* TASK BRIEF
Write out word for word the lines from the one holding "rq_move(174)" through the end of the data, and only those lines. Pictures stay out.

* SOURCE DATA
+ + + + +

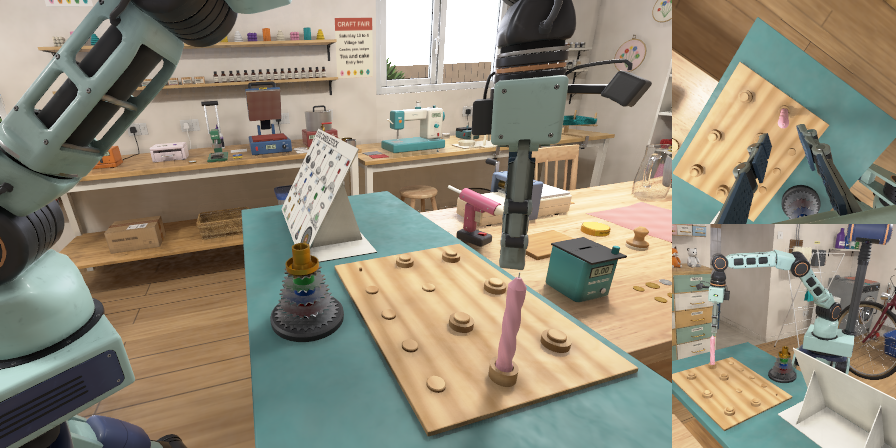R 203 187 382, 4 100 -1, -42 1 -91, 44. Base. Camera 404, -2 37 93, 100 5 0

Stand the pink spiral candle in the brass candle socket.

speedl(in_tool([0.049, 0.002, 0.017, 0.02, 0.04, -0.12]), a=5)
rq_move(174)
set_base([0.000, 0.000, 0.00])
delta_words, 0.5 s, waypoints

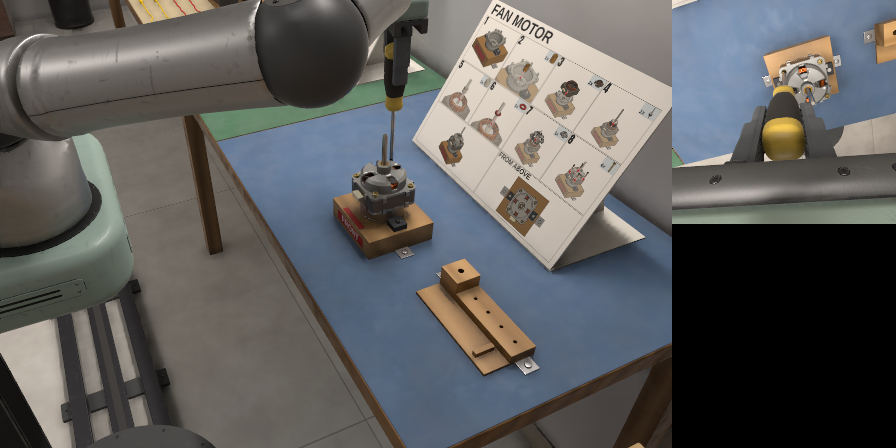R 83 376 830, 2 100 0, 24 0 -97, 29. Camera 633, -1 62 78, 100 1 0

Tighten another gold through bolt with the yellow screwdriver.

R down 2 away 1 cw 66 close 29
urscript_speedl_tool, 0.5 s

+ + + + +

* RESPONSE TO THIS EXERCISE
rq_move(174)
set_base([0.000, 0.000, 0.00])
delta_words, 0.5 s, waypoints

R 83 376 830, 2 100 0, 24 0 -97, 29. Camera 633, -1 62 78, 100 1 0

Tighten another gold through bolt with the yellow screwdriver.

R down 2 away 1 cw 66 close 29
urscript_speedl_tool, 0.5 s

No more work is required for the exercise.